Quando os Gregos governavam o Afeganistão

Decidi titular este artigo de “O esquecido Reino Greco-Bactrio” pelo facto de termos falta de registos escritos e poucos vestígios arqueológicos sobre este Estado esquecido da história do Ocidente.

A campanha que levou à conquista do Império Persa por parte do rei da Macedónia, Alexandre O Grande, é provavelmente um dos grandes feitos militares da História. Na altura da sua morte em 323 A.C., Alexandre conquistara grande parte do mundo conhecido pela civilização da Grécia Clássica – à qual o reino da Macedónia pertencia -, chegando até ao subcontinente indiano. O império de Alexandre no entanto não sobreviveria à sua morte e as lutas rivais entre os seus generais – os diadochi – levariam à sua desintegração em vários estados sucessórios.

No entanto, este período levou à colonização das várias regiões do efémero império de Alexandre por parte de milhares de colonos vindos da Grécia, permitindo à língua e cultura gregas se instalarem e se misturarem com a população, língua e cultura locais. Uma das principais regiões colonizadas foi a Bactria (região que integrava grande parte de território actualmente pertencente à nação do Afeganistão), reconhecida pelas suas numerosas cidades e uma agricultura dependente de um complexo sistema de irrigação existente numa região extremamente árida e montanhosa. A importância da região para os invasores confirmara-se com o casamento de Alexandre com uma nobre da Bactria, Roxana.

Por volta do ano 250 a.C., no contexto de conflitos entre os estados sucessórios do Império Macedónio – o Império Selêucida e o Egipto Ptolomaico -, o general e governador da Bactria, Diódoto, separa-se dos seleucidas e forma o reino independente que seria o Reino Greco-Bactrio (c. de 250 a.C. até c. de 130 a.C.). Após um breve conflito, o Império Selêucida foi forçado a reconhecer a independência do novo reino. Durante a sua existência, este reino demonstrou uma grande fusão cultural, devido à sua posição estratégica como um “portão” entre a Civilização Ocidental e os confins do mundo conhecido pelos Gregos Antigos. Além da influência religiosa importada da Grécia e fomentada pelas elites helenizadas, o reino era pluri-religioso, com – além do politeísmo grego e da adoração de divindades locais- a presença de seguidores do politeísmo hindu e seguidores da recente fé budista, que surgira apenas poucos séculos antes. Devemos mencionar que as práticas religiosas relacionadas com o politeísmo grego eram limitadas às elites, visto não existirem quaisquer vestígios arqueológicos de templos dedicados aos deuses do panteão grego neste reino.

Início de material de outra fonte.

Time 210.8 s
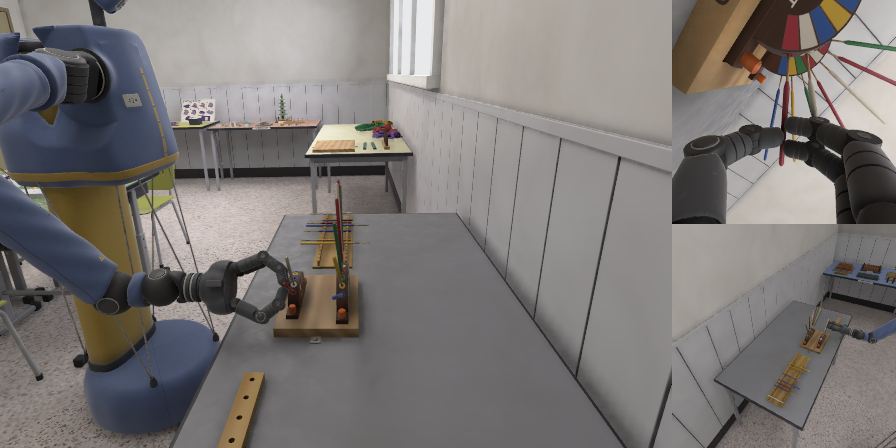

Exemplo de mistura de civilizações separadas por milhares de Km em contacto – Buda protegido por um Vajrapani (guardião angelical da mitologia budista), esculturalmente representado em estilo grego

O rei greco-bactrio Demétrio I (r. 200 a.C – 180 a.C), aproveitando a desagregação do Império Máuria – uma dinastia que chegou a governar grande parte da Índia -, lançou expedições para conquistar território pertencente a este império em decadência. Estas expedições resultariam na formação de um novo reino – o Reino Indo-Grego -, cujo território integrava regiões pertencentes às actuais nações do Paquistão e da Índia. No entanto, este e o Reino Greco-Bactrio acabariam por se separar por razões que ainda são desconhecidas para a história. Um destes reis Indo-Gregos, o rei Menandro I, se tornaria uma personagem principal em textos sagrados budistas.

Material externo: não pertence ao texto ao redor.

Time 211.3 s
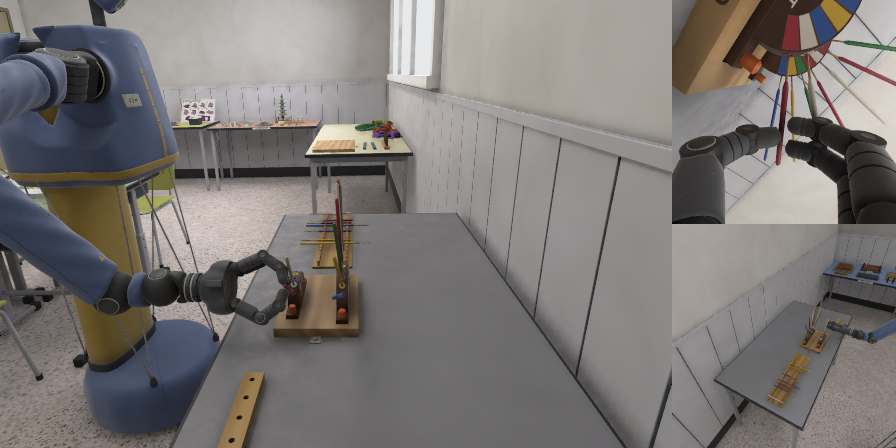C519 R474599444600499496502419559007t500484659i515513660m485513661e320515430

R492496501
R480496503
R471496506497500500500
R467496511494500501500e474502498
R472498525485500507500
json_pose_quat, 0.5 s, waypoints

O Reino Greco-Bactrio eventualmente cairia, por volta de 130 a.C., perante as invasões de povos nómadas – os Yuezhi – provenientes da Ásia Central. No entanto, vestígios numismáticos demonstram que o Reino Indo-Grego permaneceu independente durante mais de 1 século, sendo que um monarca de nome grego – Strato III, o último de que temos registo – reinaria entre 25 a.C. e 10 d.C no Noroeste da actual Índia.

A existência Reino Greco-Bactrio é um testemunho histórico de que o mundo globalizado de hoje tem antecedentes muito anteriores à Era do Descobrimentos.